My gdb gave the output for your prog:
Code:

08048336 <main>:
8048336: 55 push ebp
8048337: 89 e5 mov ebp,esp
8048339: 83 ec 08 sub esp,0x8
804833c: 83 e4 f0 and esp,0xfffffff0
804833f: b8 00 00 00 00 mov eax,0x0
8048344: 29 c4 sub esp,eax
8048346: 83 ec 0c sub esp,0xc ; <==== 0xc
8048349: 6a 01 push 0x1 ; <==== + 0x4 = 0x10
804834b: e8 dc ff ff ff call 804832c <func0>
8048350: 83 c4 10 add esp,0x10
8048353: c9 leave
8048354: c3 ret


you see the sub esp, 0xc there. together with the push, the esp is exactly one boundary.
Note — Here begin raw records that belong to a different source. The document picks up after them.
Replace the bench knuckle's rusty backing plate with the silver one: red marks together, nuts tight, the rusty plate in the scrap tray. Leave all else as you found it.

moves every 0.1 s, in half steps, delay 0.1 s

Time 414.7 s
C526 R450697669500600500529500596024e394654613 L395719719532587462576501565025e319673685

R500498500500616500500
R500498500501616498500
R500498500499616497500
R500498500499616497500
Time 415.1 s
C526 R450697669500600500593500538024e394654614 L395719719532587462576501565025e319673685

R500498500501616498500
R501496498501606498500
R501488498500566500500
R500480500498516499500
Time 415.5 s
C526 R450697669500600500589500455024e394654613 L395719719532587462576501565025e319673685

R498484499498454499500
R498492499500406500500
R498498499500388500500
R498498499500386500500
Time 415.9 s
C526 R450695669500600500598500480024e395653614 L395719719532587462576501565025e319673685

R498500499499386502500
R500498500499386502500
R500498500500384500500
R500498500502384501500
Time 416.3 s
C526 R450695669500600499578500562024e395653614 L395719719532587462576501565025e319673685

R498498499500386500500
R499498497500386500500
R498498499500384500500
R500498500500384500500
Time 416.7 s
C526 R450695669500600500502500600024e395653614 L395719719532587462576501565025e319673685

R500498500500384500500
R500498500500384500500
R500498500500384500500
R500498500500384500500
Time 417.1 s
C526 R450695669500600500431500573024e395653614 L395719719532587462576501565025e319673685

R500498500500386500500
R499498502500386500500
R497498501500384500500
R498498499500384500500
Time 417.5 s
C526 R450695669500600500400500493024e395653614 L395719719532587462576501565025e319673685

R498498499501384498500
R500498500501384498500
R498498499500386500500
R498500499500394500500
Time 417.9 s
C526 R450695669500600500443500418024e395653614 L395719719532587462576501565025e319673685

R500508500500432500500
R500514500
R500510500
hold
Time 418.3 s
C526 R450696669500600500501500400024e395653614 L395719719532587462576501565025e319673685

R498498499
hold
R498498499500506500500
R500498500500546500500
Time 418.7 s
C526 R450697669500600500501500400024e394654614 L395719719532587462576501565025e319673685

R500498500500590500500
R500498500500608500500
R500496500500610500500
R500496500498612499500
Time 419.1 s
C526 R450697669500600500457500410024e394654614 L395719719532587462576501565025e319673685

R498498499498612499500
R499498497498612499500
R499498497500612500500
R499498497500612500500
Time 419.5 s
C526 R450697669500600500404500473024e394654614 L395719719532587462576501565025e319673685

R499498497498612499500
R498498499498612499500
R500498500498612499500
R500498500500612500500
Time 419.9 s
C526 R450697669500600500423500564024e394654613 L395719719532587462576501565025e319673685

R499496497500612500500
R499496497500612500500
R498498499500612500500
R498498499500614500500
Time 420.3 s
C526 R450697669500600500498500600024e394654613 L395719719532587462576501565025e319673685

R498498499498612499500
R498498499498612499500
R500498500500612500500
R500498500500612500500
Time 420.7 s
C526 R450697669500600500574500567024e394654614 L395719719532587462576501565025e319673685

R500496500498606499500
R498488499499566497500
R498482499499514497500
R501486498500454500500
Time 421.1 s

when using 2 or three parameters the output shows it clearly:
Code:

08048336 <main>:
8048336: 55 push ebp
8048337: 89 e5 mov ebp,esp
8048339: 83 ec 08 sub esp,0x8
804833c: 83 e4 f0 and esp,0xfffffff0
804833f: b8 00 00 00 00 mov eax,0x0
8048344: 29 c4 sub esp,eax
8048346: 83 ec 08 sub esp,0x8 ; <===== 0x8
8048349: 6a 02 push 0x2 ; <===== + 0x4
804834b: 6a 01 push 0x1 ; <===== + 0x4 = 0x10
804834d: e8 da ff ff ff call 804832c <func0>
8048352: 83 c4 10 add esp,0x10
8048355: c9 leave
8048356: c3 ret

or
Code:

08048336 <main>:
8048336: 55 push ebp
8048337: 89 e5 mov ebp,esp
8048339: 83 ec 08 sub esp,0x8
804833c: 83 e4 f0 and esp,0xfffffff0
804833f: b8 00 00 00 00 mov eax,0x0
8048344: 29 c4 sub esp,eax
8048346: 83 ec 04 sub esp,0x4 ; <===== 0x4
8048349: 6a 03 push 0x3 ; <===== + 0x4
804834b: 6a 02 push 0x2 ; <===== + 0x4
804834d: 6a 01 push 0x1 ; <===== + 0x4 = 0x10
804834f: e8 d8 ff ff ff call 804832c <func0>
8048354: 83 c4 10 add esp,0x10
8048357: c9 leave
8048358: c3 ret

so there seems to be a lot of alignment stuff in gcc

cheers, 0xf001

SiNTAX
January 18th, 2005, 05:35
Few remarks on this:

- gcc -S is useful too.. compiles to an asm file (filename.s)
- without -O2 (or -O) the output can be quite stupid
- gcc -g for debug info and then 'objdump -d' to disassemble can be handy too
- code compiled with -mregparm=X will use registers for function calling instead of stack (for i386.. x86_64 defaults to register calling, ie 6 args in regs, rest on the stack)


And last but not least.. the linux tools (objdump/gas/...) use AT&T style syntax, whereas IDA (and most windows tools) use Intel style.
In AT&T style: src, dst
In Intel style: dst, src

stanks
January 22nd, 2005, 13:08
Quote:
[Originally Posted by SiNTAX]Few remarks on this:

- gcc -S is useful too.. compiles to an asm file (filename.s)
...

Add -masm=intel and you will have intel syntax in asm file

stanks

SiNTAX
January 23rd, 2005, 09:50
To be honest.. having spend most of my asm days in Motorola 680x0 assembler (amiga), I always prefered the Motorola/AT&T syntax (left to right).